Combine detector accuracy with the base rate of fraud. Ask how many flagged transactions are true fraud, how many are false positives, and what operational cost review teams can absorb.

Tradeoff Table

ChoiceGainCost
aggressive flaggingcatches more fraudmore manual review noise
conservative thresholdfewer false positivesmisses some fraud
base-rate analysisrealistic operating picturerequires better probability literacy

Failure Mode

The team overwhelms reviewers and frustrates good customers because it ignored how rare fraud is in the full population.

Required Artifact

Write a confusion-matrix note for 100,000 transactions with stated fraud prevalence, detector recall, and false-positive rate.

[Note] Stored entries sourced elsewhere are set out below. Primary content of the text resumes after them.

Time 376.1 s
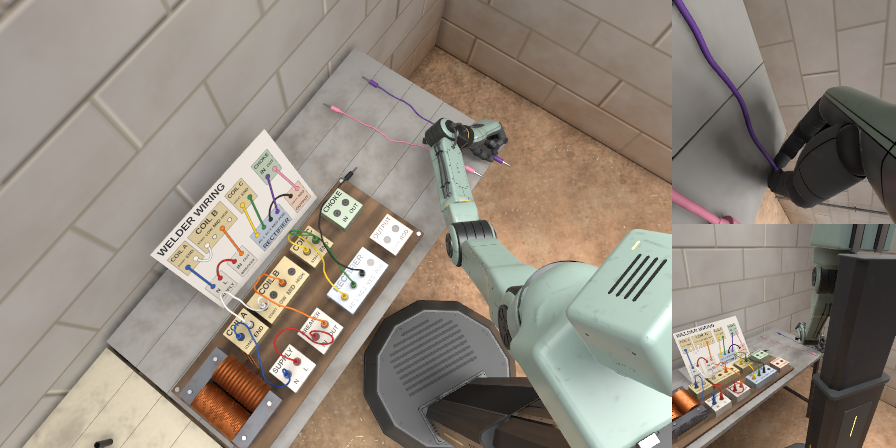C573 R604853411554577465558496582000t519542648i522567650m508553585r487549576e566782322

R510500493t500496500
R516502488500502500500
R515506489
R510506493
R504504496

Project / Capstone Connection

Use this note later when evaluating alerts, classifiers, monitoring thresholds, or any project metric that depends on rare events.

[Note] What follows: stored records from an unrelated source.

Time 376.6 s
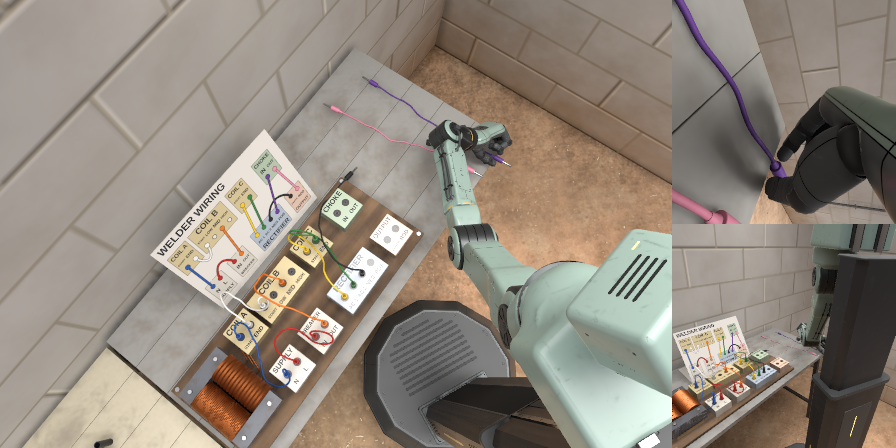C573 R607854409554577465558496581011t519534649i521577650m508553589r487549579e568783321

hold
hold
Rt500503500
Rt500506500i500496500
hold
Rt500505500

Case Study 5: Median Salary Looks Fine, But The Distribution Is Skewed

Scenario: A bootcamp reports a median graduate salary that looks healthy, but the underlying outcomes vary widely across regions, experience levels, and a small number of unusually high offers.

Source anchor: NIST Engineering Statistics Handbook: Percentiles is a good anchor for thinking beyond a single summary number when describing a distribution.

Module concepts:

  • median
  • percentiles
  • skewed distributions
  • summary choice

Wrong Approach

Assume one central statistic is enough to describe the whole outcome picture.

Better Approach

Report a small distribution summary: median plus p25 and p75, or another percentile range appropriate to the decision. Explain what kind of variation the summary hides and who might be affected.

Tradeoff Table

ChoiceGainCost
single summary numbereasy communicationhides spread and skew
percentile rangebetter outcome picturemore explanation needed
full histogramrichest detailheavier to present

Failure Mode

Stakeholders make decisions from a clean-looking headline statistic while ignoring the real spread of outcomes.

Required Artifact

Write a one-page metric summary that includes median, percentile range, and a short note on what the distribution shape implies.

Project / Capstone Connection

Reuse this summary style later for latency, compensation, experiment, or survey metrics whenever a single mean or median would hide too much.


Source Map

SourceUse it for
CMU probability notesExpected value, randomized reasoning, and uncertainty vocabulary for experiments, retries, and decision risk.
Khan Academy expected valueAccessible reinforcement for probability-based decisions when intuition alone is likely to mislead.
NIST Engineering Statistics Handbook: PercentilesSupporting percentile-based summaries and discussions of spread when averages or medians alone hide user experience.